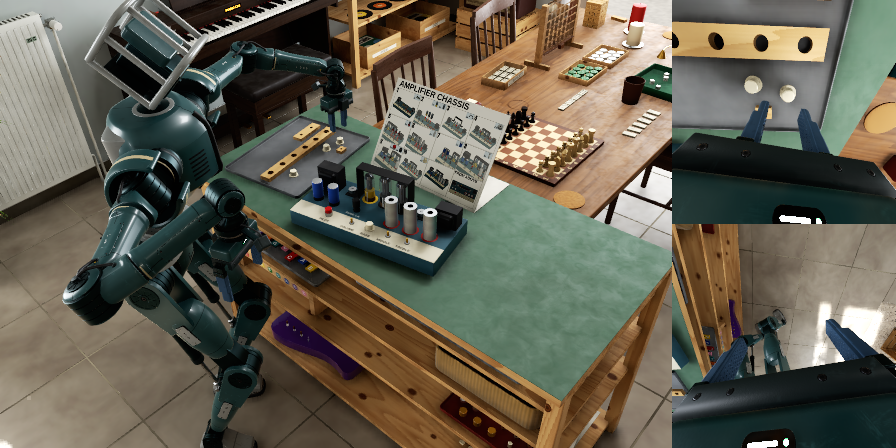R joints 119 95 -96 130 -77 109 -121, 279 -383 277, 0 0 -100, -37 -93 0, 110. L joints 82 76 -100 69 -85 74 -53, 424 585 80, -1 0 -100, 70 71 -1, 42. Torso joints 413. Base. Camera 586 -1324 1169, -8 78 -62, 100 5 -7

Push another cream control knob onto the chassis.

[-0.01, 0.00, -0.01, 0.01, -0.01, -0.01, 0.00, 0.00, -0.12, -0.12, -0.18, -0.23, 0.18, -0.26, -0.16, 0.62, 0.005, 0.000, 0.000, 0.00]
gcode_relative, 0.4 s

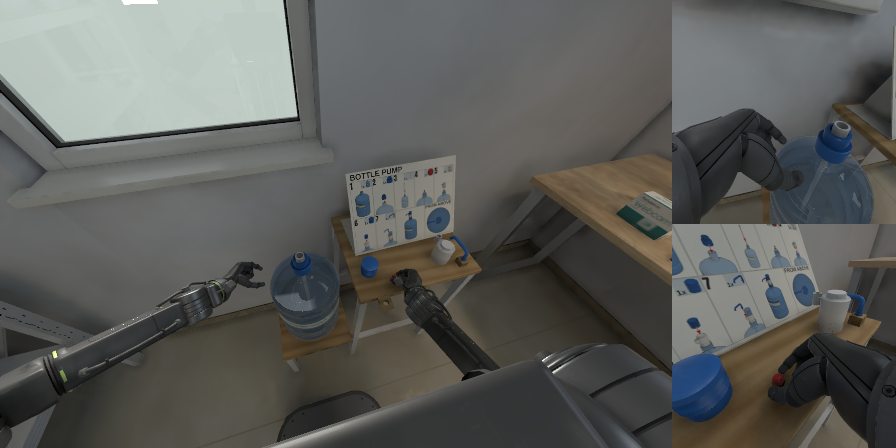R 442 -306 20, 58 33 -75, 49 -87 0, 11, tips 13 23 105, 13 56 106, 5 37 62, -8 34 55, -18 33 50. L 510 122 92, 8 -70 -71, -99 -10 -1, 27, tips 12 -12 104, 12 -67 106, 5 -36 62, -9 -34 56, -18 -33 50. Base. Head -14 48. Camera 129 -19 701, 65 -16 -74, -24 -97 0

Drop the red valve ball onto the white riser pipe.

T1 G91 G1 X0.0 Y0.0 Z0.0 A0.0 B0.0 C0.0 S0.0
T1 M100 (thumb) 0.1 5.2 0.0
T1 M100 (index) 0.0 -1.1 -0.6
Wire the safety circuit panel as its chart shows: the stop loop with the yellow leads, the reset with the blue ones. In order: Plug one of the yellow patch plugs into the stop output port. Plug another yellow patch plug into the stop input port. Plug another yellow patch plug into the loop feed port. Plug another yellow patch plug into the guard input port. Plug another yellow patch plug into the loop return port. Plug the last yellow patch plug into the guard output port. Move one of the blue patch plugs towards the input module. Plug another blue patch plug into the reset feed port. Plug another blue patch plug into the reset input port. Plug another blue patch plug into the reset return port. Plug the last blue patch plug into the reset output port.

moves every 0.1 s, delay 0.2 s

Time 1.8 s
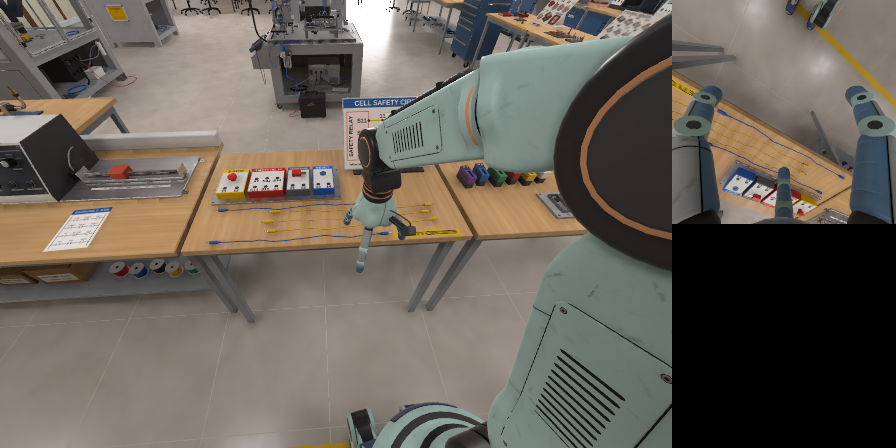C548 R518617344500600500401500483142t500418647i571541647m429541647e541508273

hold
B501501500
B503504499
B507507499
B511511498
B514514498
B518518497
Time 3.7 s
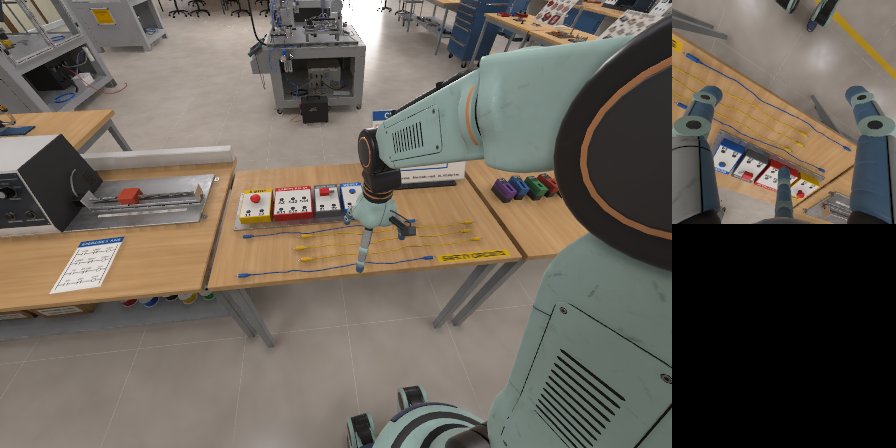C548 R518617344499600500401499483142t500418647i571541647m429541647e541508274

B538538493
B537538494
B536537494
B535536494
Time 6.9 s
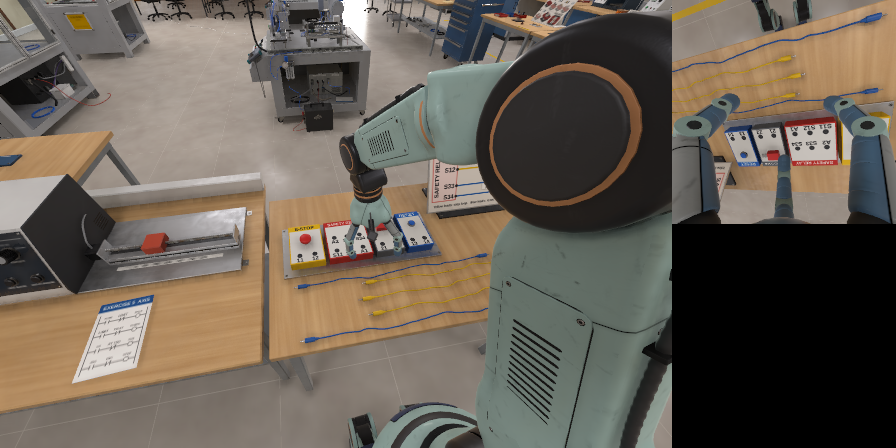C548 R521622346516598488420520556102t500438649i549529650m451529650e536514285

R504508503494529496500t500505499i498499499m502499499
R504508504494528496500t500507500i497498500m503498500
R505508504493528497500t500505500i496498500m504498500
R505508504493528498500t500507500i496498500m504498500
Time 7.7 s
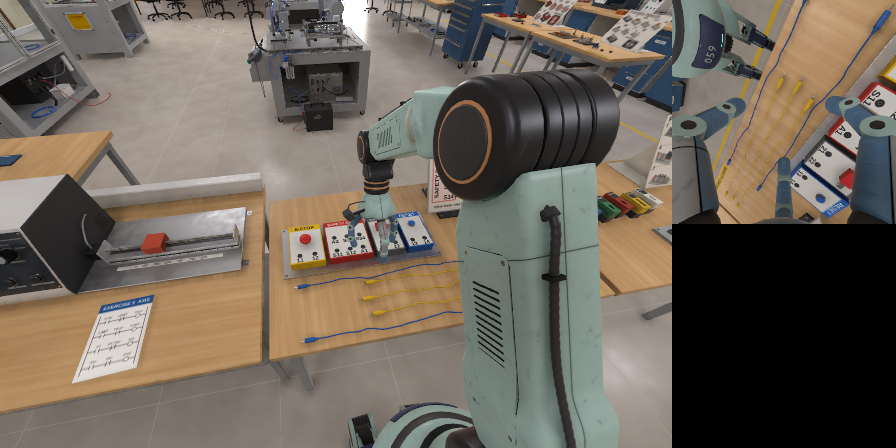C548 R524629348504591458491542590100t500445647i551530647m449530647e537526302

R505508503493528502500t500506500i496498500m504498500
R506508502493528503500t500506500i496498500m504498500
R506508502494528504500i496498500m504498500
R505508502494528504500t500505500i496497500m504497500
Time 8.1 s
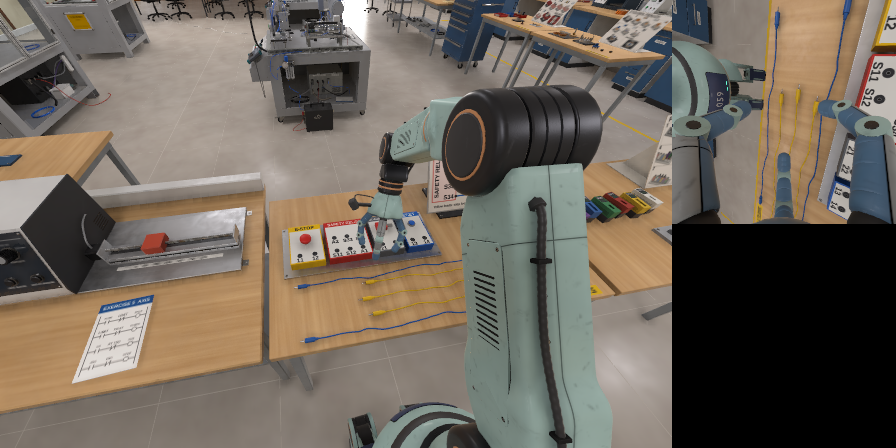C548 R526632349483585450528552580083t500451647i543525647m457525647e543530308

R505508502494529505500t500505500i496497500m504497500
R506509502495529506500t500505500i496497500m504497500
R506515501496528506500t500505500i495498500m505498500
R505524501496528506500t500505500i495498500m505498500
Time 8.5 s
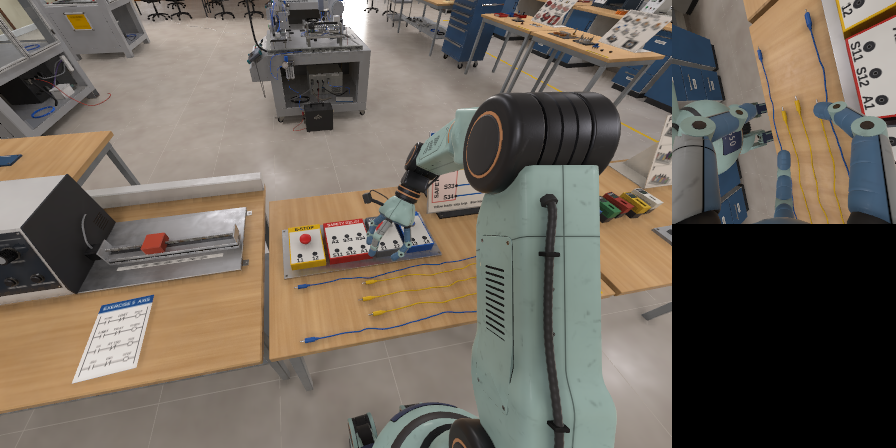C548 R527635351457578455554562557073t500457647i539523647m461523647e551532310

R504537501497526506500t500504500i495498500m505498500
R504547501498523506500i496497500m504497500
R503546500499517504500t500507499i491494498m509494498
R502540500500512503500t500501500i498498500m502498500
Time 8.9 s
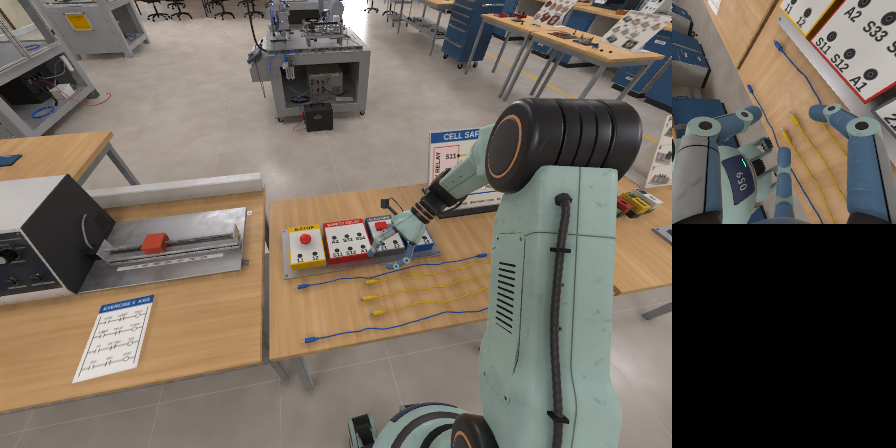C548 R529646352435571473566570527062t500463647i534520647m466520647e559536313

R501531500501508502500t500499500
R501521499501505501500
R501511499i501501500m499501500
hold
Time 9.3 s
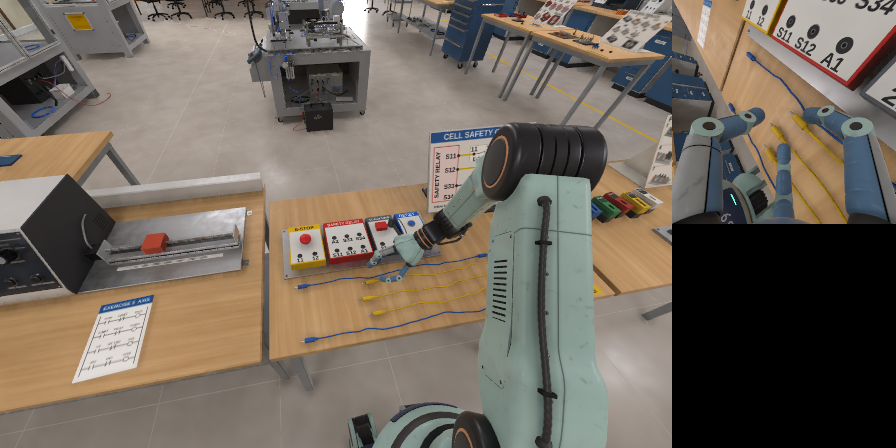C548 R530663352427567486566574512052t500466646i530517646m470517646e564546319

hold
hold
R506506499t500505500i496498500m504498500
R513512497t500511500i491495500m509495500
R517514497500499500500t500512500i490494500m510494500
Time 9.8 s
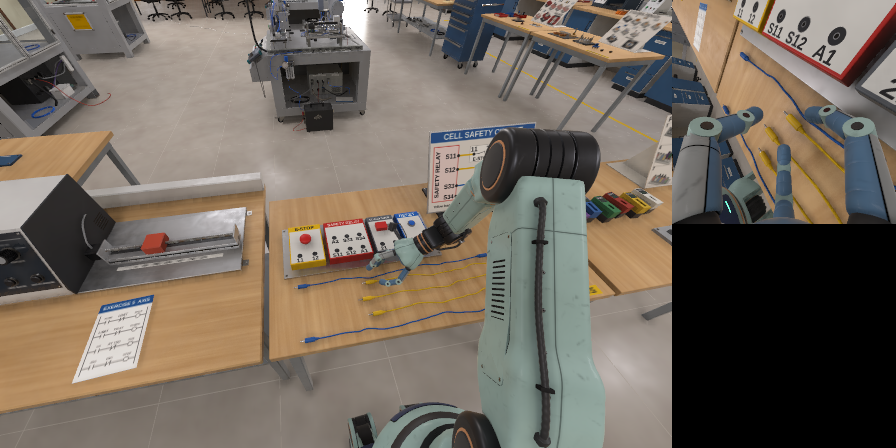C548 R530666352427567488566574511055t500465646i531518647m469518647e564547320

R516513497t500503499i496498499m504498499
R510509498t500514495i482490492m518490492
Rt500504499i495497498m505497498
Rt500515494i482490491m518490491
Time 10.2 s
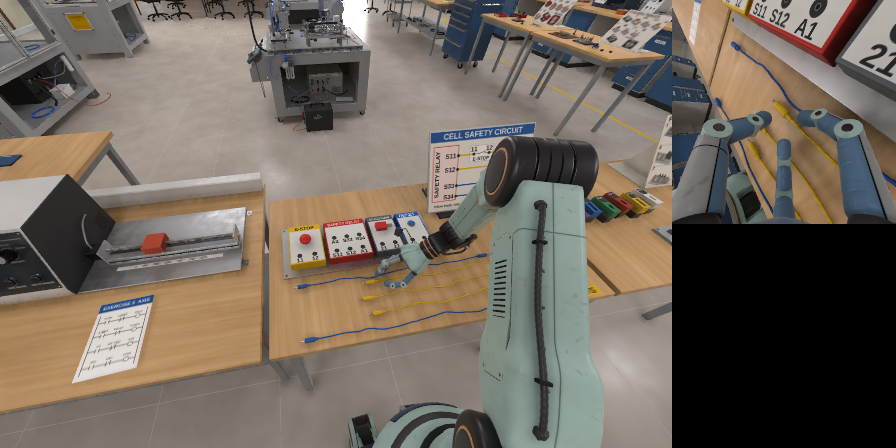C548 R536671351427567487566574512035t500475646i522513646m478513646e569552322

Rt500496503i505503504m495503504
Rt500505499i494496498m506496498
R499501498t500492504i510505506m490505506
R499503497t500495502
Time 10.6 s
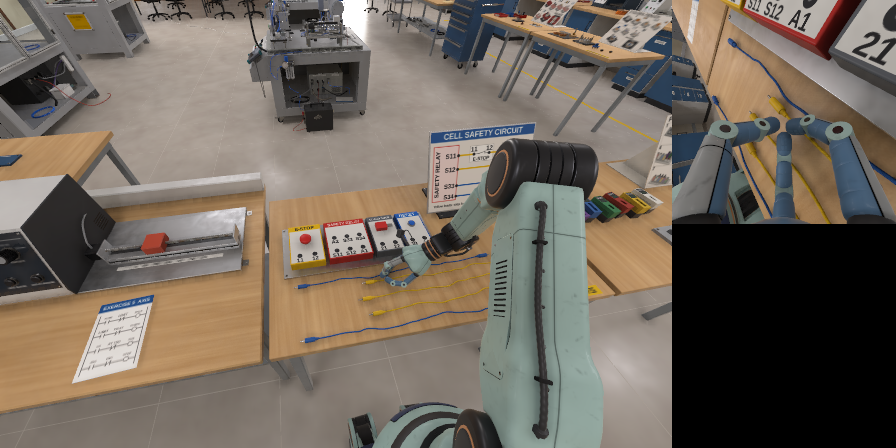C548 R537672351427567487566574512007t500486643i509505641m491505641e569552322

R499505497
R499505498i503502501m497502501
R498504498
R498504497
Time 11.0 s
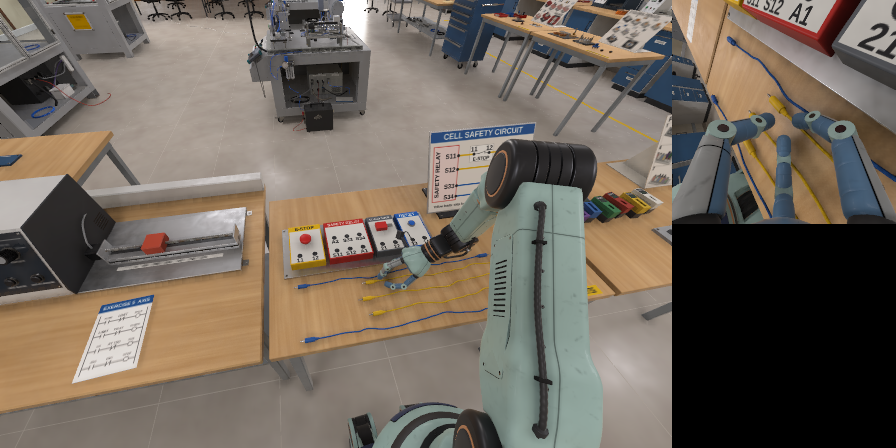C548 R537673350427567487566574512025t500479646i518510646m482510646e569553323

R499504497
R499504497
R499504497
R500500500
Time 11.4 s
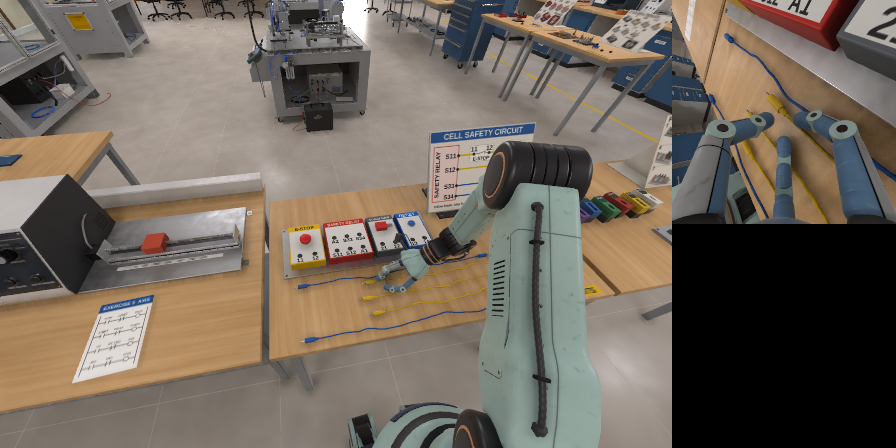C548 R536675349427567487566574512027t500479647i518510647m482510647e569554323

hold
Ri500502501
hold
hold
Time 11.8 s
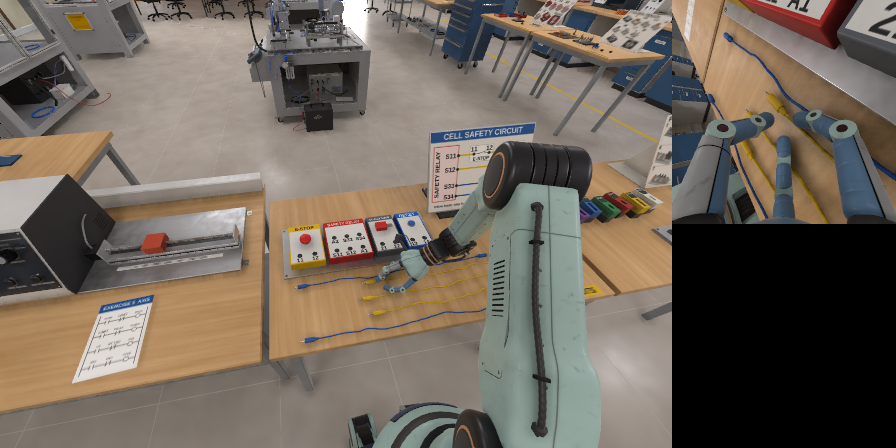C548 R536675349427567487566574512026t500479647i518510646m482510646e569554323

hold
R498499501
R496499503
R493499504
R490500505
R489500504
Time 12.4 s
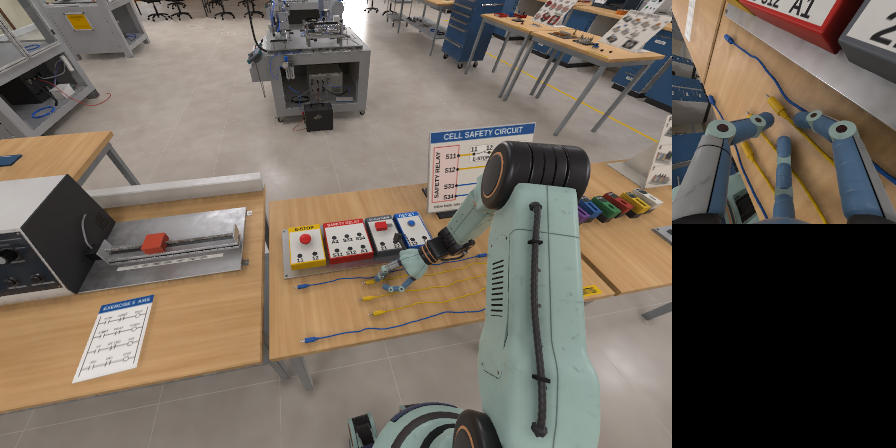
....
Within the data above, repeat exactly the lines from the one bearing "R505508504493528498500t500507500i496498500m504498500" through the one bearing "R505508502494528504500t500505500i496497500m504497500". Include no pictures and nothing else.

R505508504493528498500t500507500i496498500m504498500
Time 7.7 s
C548 R524629348504591458491542590100t500445647i551530647m449530647e537526302

R505508503493528502500t500506500i496498500m504498500
R506508502493528503500t500506500i496498500m504498500
R506508502494528504500i496498500m504498500
R505508502494528504500t500505500i496497500m504497500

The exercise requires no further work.